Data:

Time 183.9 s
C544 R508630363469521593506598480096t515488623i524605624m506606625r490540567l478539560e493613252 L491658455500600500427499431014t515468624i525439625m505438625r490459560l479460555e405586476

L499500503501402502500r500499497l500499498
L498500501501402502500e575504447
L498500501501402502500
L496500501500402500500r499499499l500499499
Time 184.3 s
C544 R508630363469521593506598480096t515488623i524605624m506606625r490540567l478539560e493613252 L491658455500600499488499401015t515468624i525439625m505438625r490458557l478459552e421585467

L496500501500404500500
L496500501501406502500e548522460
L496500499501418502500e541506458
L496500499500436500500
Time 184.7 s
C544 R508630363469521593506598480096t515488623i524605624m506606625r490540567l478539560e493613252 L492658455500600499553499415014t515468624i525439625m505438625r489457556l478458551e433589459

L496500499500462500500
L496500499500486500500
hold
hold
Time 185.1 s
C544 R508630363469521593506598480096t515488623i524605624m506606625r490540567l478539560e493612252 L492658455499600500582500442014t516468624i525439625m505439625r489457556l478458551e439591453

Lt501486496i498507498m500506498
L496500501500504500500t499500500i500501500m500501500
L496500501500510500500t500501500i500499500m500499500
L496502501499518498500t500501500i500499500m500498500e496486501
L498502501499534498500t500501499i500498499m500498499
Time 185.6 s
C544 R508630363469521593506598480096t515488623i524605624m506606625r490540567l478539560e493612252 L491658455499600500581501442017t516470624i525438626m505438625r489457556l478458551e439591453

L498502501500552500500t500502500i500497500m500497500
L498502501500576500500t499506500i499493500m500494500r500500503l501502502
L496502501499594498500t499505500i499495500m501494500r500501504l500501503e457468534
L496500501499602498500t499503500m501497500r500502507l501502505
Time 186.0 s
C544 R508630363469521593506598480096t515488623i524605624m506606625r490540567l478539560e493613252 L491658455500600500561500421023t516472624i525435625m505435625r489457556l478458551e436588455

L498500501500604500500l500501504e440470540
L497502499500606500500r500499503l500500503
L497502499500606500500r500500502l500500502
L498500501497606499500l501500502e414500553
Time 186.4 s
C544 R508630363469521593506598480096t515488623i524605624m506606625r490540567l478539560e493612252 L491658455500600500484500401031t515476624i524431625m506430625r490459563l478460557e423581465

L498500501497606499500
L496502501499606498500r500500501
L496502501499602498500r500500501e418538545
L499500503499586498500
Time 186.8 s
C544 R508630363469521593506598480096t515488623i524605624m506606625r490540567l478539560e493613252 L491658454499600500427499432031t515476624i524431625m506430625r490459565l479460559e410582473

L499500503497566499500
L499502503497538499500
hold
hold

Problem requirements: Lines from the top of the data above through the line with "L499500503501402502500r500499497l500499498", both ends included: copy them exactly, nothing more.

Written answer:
Time 183.9 s
C544 R508630363469521593506598480096t515488623i524605624m506606625r490540567l478539560e493613252 L491658455500600500427499431014t515468624i525439625m505438625r490459560l479460555e405586476

L499500503501402502500r500499497l500499498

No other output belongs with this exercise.